Arapaima

 The arapaima, pirarucu, or paiche (Arapaima) is a genus of bonytongue native to the Amazon River in Brazil. They are the largest freshwater fish of South America. Arapaima can reach lengths of more than 2 m (6 ft 7 in), in some exceptional cases even more than 2.5 m (8 ft 2 in) and over 100 kg (220 lb). The maximum recorded weight for the species is 200 kg (440 lb).

As one of the most sought after food fish species in South America, it is often captured primarily by handheld nets for export, by spearfishing for local consumption, and onsequently, large arapaima of more than 2 m (6 ft 7 in) are seldom found in the wild today. The arapaima is torpedo-shaped with large blackish-green scales and red markings. It is streamlined and sleek, with its dorsal and anal fin set back near its tail. Its local name, paiche, derives from the indigenous words for "red" and "fish".

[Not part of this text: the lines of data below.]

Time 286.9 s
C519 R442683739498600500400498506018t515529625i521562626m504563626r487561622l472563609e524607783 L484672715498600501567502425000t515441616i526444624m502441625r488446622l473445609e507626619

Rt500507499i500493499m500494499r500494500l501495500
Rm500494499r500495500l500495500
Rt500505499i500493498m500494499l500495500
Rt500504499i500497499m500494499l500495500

     Fishing. Commercial fishing of the arapaima has been banned by the Brazilian government due to its commercial extinction. Fishing is allowed only in certain remote areas of the Amazon basin, and must be catch-and-release, or harvesting by native peoples for consumption. Because the arapaima produces boneless steaks it is considered a delicacy; some 7000 tons per year were taken from 1918 to 1924, the height of its commercial fishing. The demand for the arapaima has led to farming of the fish by the "ribeirinhos" (as Brazilians call those living on the riverbanks).